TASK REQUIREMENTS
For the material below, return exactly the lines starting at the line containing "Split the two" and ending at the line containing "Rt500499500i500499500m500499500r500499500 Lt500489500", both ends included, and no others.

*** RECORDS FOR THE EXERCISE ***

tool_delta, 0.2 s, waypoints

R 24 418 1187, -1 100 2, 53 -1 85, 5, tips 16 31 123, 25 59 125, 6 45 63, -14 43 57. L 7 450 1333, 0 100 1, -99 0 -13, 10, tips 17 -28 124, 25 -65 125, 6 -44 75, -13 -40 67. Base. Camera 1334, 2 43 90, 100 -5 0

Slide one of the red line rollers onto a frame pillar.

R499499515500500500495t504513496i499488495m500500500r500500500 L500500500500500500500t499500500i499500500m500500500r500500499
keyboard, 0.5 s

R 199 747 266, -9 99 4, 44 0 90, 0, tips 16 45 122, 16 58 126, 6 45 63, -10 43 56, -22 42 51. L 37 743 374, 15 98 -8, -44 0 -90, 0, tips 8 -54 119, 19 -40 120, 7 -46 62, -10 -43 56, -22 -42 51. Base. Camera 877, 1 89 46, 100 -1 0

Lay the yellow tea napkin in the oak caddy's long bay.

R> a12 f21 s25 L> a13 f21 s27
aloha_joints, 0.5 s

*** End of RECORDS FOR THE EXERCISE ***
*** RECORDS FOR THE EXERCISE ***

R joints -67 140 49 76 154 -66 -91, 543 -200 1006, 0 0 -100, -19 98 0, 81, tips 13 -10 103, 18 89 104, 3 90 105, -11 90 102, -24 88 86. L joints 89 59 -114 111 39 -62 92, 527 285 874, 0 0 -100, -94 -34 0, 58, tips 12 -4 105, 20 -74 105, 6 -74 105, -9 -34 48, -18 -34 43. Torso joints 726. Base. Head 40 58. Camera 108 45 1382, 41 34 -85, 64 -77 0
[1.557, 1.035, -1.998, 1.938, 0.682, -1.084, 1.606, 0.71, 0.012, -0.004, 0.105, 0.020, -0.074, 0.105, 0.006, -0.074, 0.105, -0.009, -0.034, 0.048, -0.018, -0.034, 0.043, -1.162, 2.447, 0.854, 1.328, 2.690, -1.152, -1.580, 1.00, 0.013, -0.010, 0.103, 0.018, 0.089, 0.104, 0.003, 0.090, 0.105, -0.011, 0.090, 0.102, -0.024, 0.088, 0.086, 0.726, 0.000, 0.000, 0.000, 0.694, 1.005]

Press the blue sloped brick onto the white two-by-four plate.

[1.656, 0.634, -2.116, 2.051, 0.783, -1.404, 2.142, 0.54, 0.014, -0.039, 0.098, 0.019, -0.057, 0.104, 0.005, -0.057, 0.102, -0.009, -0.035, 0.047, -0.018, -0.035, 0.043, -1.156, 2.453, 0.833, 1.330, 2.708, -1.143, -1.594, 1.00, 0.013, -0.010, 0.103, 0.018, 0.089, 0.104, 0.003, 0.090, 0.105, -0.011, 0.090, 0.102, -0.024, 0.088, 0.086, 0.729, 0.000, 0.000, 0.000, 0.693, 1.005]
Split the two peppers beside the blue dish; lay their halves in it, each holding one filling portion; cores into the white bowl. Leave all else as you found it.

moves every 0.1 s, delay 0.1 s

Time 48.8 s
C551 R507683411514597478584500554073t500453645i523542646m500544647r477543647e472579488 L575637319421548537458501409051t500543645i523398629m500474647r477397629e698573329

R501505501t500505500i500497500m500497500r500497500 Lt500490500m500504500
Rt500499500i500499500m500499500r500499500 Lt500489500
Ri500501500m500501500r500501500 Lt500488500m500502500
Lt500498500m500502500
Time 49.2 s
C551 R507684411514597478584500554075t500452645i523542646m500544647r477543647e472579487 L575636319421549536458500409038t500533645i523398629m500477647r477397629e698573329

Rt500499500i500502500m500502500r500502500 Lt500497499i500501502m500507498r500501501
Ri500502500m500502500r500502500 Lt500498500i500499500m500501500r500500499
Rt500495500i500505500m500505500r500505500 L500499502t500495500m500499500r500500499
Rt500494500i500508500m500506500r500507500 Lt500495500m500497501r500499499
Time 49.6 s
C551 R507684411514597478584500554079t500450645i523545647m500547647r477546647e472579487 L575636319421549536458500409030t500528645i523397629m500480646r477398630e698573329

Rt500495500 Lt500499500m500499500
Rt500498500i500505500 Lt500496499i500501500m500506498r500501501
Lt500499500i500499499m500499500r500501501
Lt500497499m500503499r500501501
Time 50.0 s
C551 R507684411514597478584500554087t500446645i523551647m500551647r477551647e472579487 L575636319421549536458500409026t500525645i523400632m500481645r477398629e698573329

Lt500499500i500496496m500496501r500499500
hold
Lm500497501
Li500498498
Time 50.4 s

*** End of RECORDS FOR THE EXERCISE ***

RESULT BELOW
Split the two peppers beside the blue dish; lay their halves in it, each holding one filling portion; cores into the white bowl. Leave all else as you found it.

moves every 0.1 s, delay 0.1 s

Time 48.8 s
C551 R507683411514597478584500554073t500453645i523542646m500544647r477543647e472579488 L575637319421548537458501409051t500543645i523398629m500474647r477397629e698573329

R501505501t500505500i500497500m500497500r500497500 Lt500490500m500504500
Rt500499500i500499500m500499500r500499500 Lt500489500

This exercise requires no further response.